Projects
Deep Learning for Single-cell Proteomics
PI: Michael Roukes (PMA, EAS, and BBE Divisions)
SASE: Andrew Chiang, Scholar
Proteins are the ultimate executors of cellular function. Acting as tiny cellular-level machines, proteins carry out a myriad of biological processes making proteomics, the study of proteins within cells, crucial to understanding the initiation and development of cancer and other disease processes. If realized, single-cell proteomics promises insight into the complex relationships between different proteins and their distribution throughout cells — a breakthrough development for both biology and medicine. Given the fundamental importance of proteomics in biomedicine, it is perhaps surprising that its development has lagged behind the related fields of genomics and transcriptomics. For example, while gene-sequencing for individual cells is now routine, a deep profile of all proteins within a single-cell is yet to be achieved. This disparity can be understood by the immense complexity of proteins in biological samples with a typical mammalian cell containing 3 billion proteins, comprised of over 10,000 distinct types, and concentrations spanning 8 orders of magnitude. This means that while some proteins occur only a handful of times other proteins can have hundreds of millions of copies.

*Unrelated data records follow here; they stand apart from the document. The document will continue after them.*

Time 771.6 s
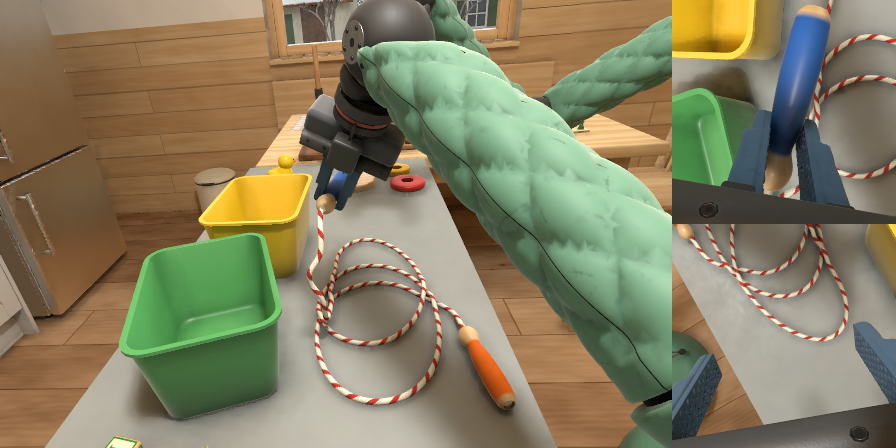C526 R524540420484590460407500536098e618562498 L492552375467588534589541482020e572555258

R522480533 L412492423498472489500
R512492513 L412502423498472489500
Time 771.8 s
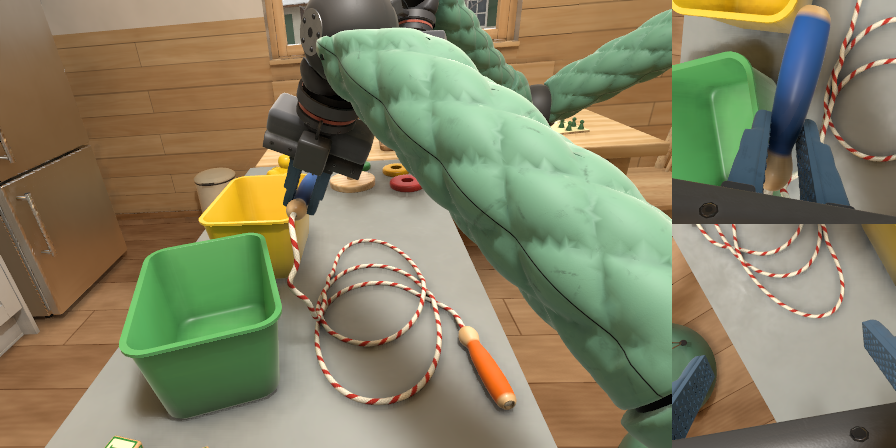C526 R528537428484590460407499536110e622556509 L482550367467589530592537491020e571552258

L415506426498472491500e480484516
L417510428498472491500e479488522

Therefore, a deep profile of a single cell necessitates the detection of single proteins in the presence of a staggering overabundance of the most prevalent species.
Caption: Single Cell Proteomics
High resolution mass spectrometers are currently the mainstay of proteomics, however, these instruments lack the sensitivity and throughput required for deep profiling of the single-cell proteome. Our present large-scale effort is overcoming this limitation by developing micro-scale electrostatic traps (μEST) capable of capturing and analyzing individual ions with single-molecule resolution. Through the large-scale integration of thousands of μESTs on a single chip, we will perform massively multiplexed measurements, achieving the sensitivity and high-throughput required to resolve the full spectrum of the single-cell proteome.

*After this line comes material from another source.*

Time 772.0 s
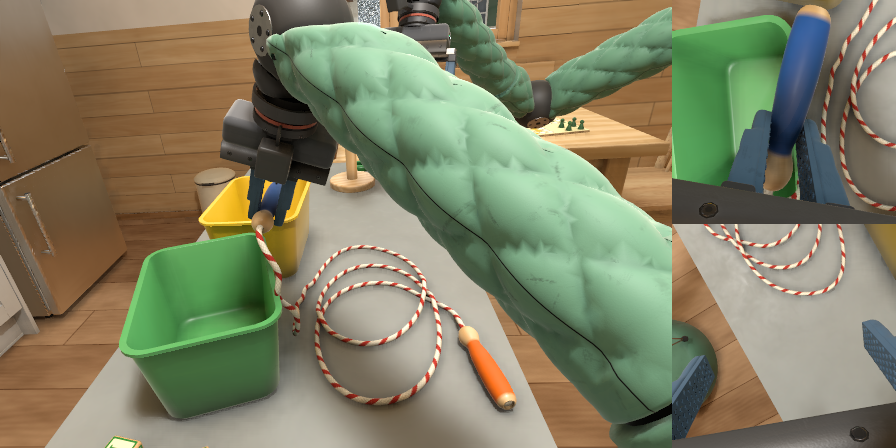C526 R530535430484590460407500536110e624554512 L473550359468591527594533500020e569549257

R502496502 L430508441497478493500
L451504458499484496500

Constructing electrostatic ion traps at the micro-scale is challenging due to several factors. Electrostatic trapping fields deviate from the optimal designs, causing ions to follow complex and chaotic trajectories. To obtain accurate predictions of ion properties, it is necessary to analyze complex dynamics hidden in noisy signals. The Roukes group is developing in-house simulation software and machine learning algorithms to process complex ion signals. The Schmidt Scholar is collaborating closely with our research team to further develop our in-house ion simulation software, including improving and publishing documentation, enhancing meshing routines to handle complex geometries, and assisting with performance upgrades as we integrate fast multipole methods into the software.